Undergraduates here keen to head to China to get some work experience with one of the nation's top technology players such as the Alibaba Group are in luck.
A new internship scheme has been launched to award such opportunities to successful applicants.
In the first of what is intended to be annual Singapore Valley Awards, applicants will pitch business ideas to a panel of 10 judges. Up to nine winners will receive three-month internships with Chinese Internet giants.
These include e-commerce platform Alibaba Group, Internet portal 2345.com, as well as venture capital firms GGV Capital and Matrix Partners.
The winners will receive $2,000 a month during the internship period, starting next year.
The awards are open to Singaporean or Singapore permanent resident full-time third- or fourth-year undergraduates studying in the six autonomous universities here.
The application period closes on Oct 16.
INSPIRATION FOR STUDENTS
We hope that... Singapore students can get inspired and come back to Singapore and create their own successful start-ups.
MR CALVIN CHENG, chairman of Retech Technology and former NMP, on the internships with Chinese tech firms.

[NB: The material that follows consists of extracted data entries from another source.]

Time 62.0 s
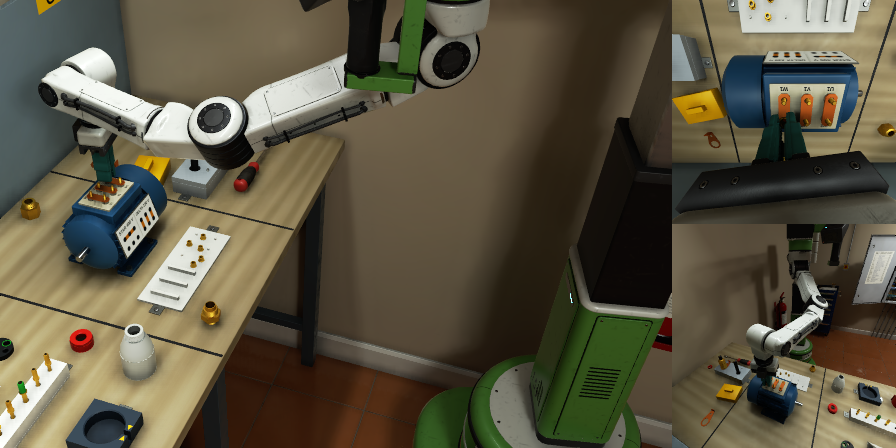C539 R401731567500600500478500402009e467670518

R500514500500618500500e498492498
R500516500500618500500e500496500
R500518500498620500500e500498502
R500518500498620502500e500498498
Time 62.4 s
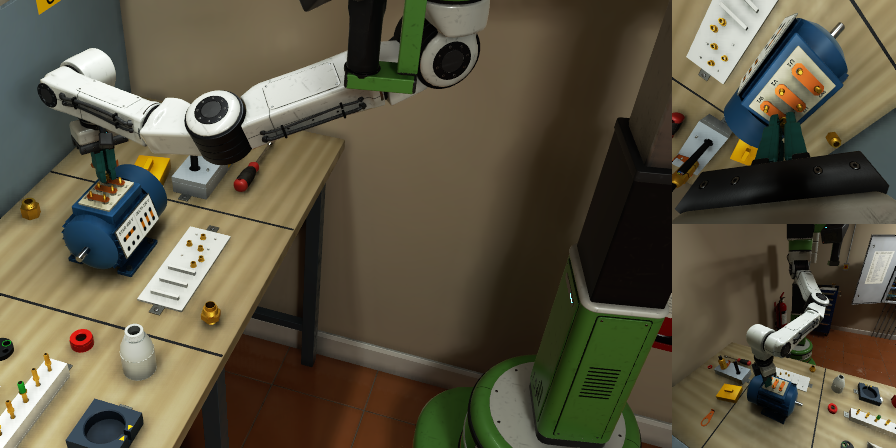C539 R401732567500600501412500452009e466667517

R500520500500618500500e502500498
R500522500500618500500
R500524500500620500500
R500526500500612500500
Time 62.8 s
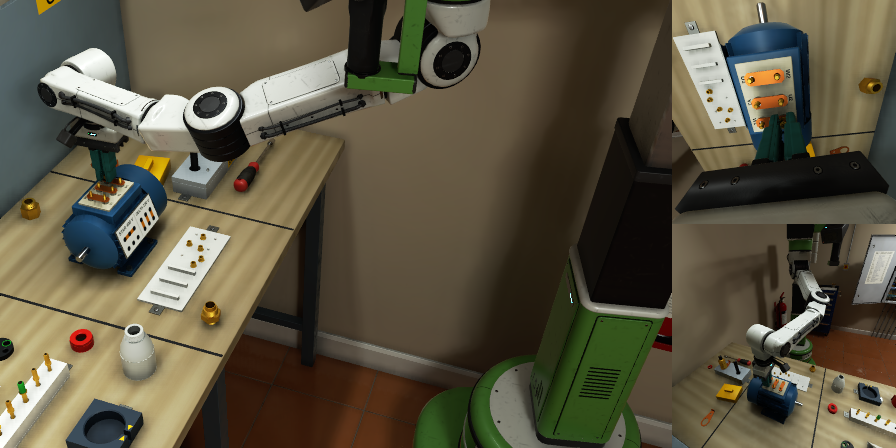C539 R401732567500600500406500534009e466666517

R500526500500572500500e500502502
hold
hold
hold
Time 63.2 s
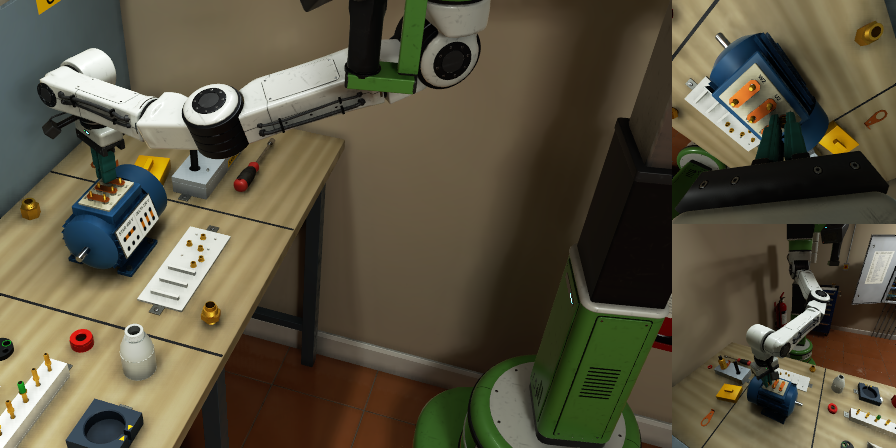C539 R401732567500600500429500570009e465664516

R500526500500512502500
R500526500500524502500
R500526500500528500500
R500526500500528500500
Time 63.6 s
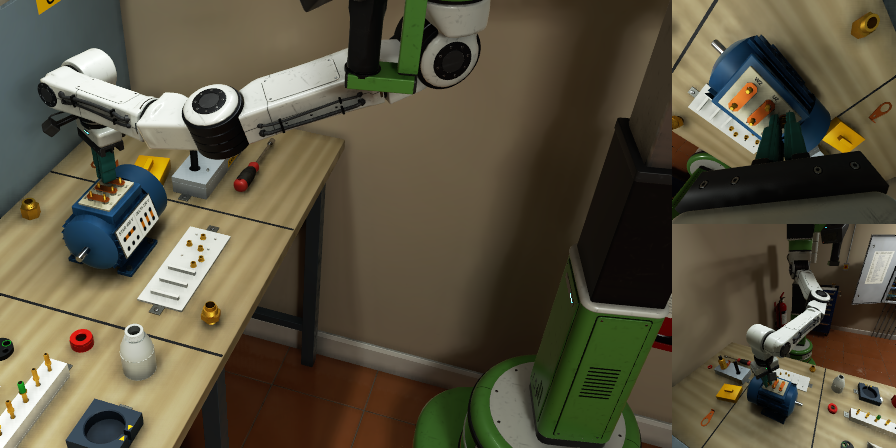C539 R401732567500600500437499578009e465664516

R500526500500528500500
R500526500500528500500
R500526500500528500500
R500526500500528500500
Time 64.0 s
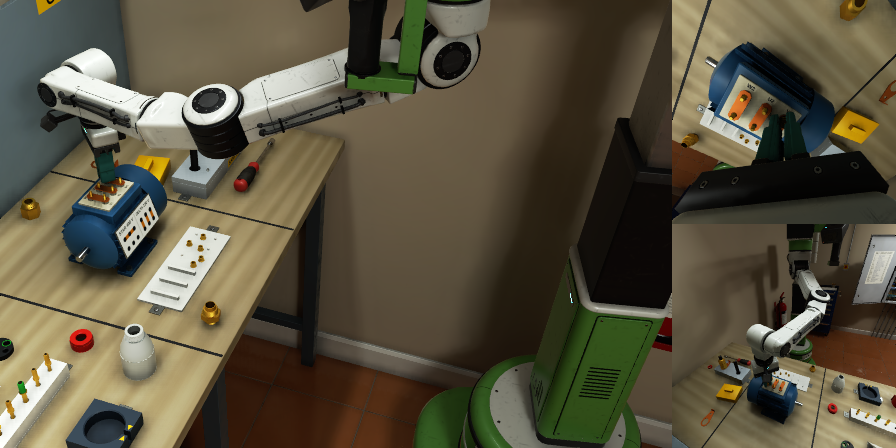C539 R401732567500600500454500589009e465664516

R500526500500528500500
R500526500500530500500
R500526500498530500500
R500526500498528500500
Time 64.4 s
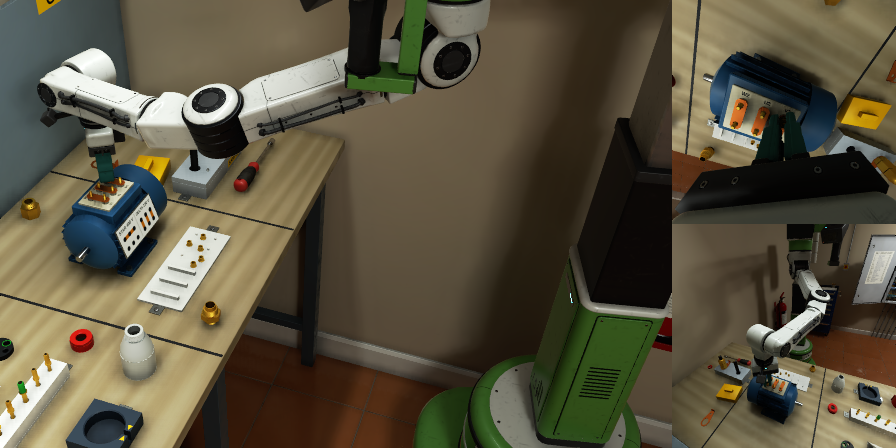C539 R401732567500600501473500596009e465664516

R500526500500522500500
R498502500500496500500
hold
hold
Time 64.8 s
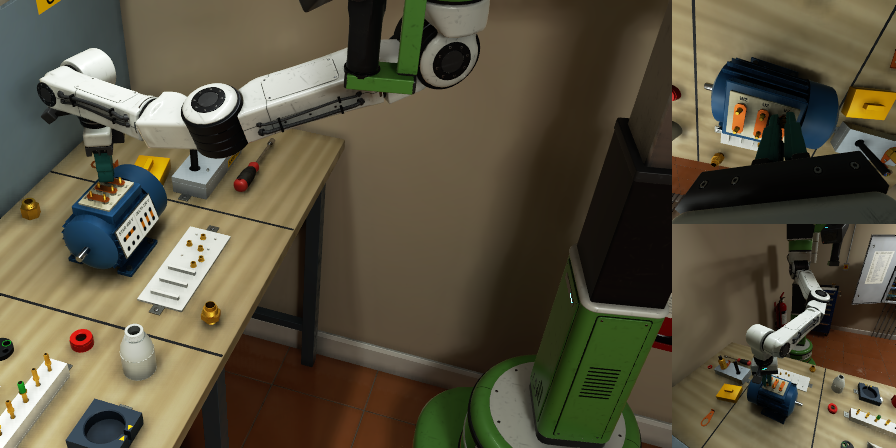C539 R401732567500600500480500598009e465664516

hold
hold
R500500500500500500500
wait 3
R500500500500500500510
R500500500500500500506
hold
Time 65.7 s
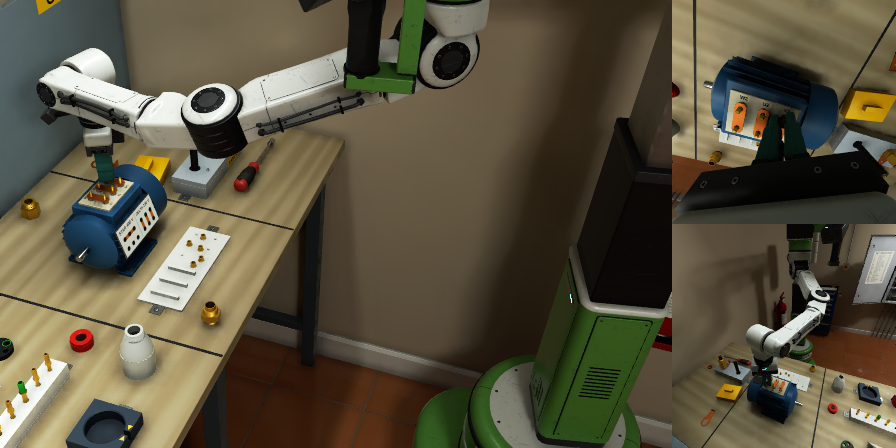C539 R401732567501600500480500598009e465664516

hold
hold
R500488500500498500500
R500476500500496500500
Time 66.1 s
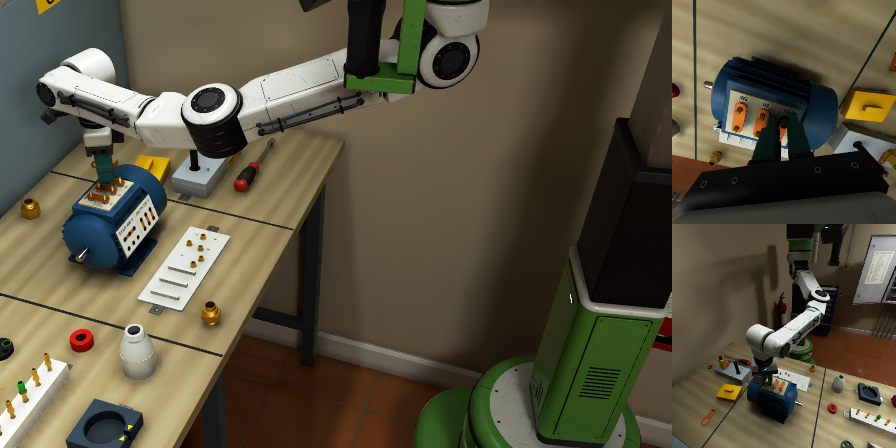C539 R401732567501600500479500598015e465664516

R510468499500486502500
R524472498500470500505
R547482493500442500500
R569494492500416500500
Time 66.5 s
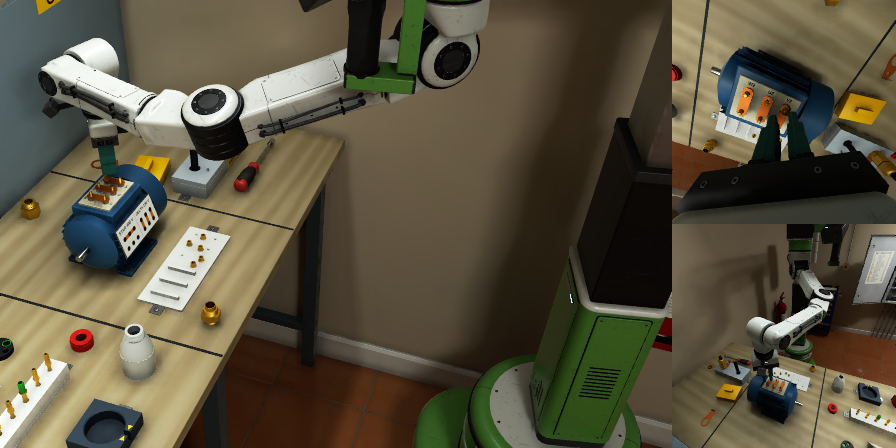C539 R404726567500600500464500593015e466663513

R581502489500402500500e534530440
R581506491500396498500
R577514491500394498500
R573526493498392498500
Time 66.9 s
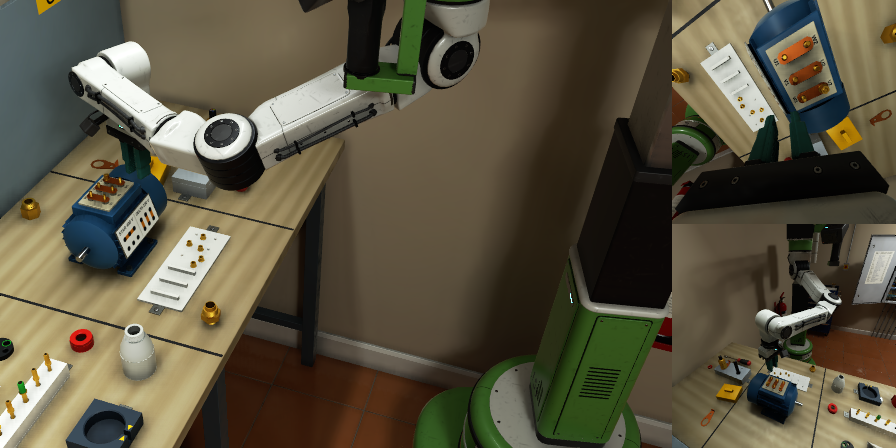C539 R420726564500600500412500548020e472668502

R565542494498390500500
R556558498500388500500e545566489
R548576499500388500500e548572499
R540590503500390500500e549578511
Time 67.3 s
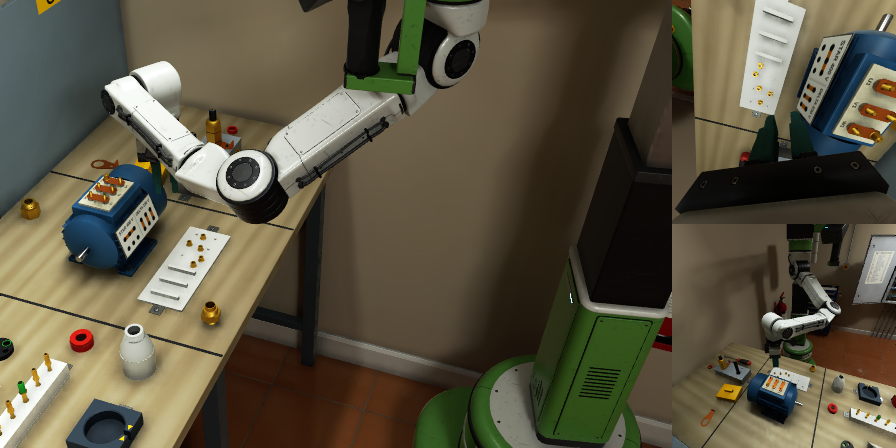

The initiative is being seeded by $3.35 million in funding from five entrepreneurs: Mr Pang Shengdong, founder of 2345.com; Mr Eddie Wu, managing director of Alibaba Singapore; Mr James Sheng, general manager of Alibaba Singapore; Mr Wang Yue, founder and chief executive of Shanghai Kingnet Technology; and Mr Calvin Cheng, chairman of Retech Technology and former Nominated Member of Parliament.
It is also supported by local private equity firm Tembusu Partners.
Mrs Lim Hwee Hua, co-chair of the Singapore Valley Awards and executive director of Tembusu Partners, said the awards initiative aims "to broaden the mindset of innovation beyond employment to include entrepreneurship, and beyond the traditional Western models of disruption to include China".
She added: "The internships will provide students with first-hand exposure to and a better understanding of the factors driving China's successful technology companies."
Mr Cheng said in a recent Facebook post that more people should look to China for tech innovation, given that some of the biggest and best tech firms are now Chinese.
He added:"We hope that... Singapore students can get inspired and come back to Singapore and create their own successful start-ups."
For Singapore Management University final-year student Jackson Kwa, 26, such an internship opportunity would allow him to glean valuable insight from leading Chinese tech companies, such as how they scale their firms successfully and how they understand their users.
"This opportunity is also timely as I am planning on how I could take my project forward," said Mr Kwa, referring to an edu-tech start-up he set up. "This award will mean a lot, especially to a student entrepreneur."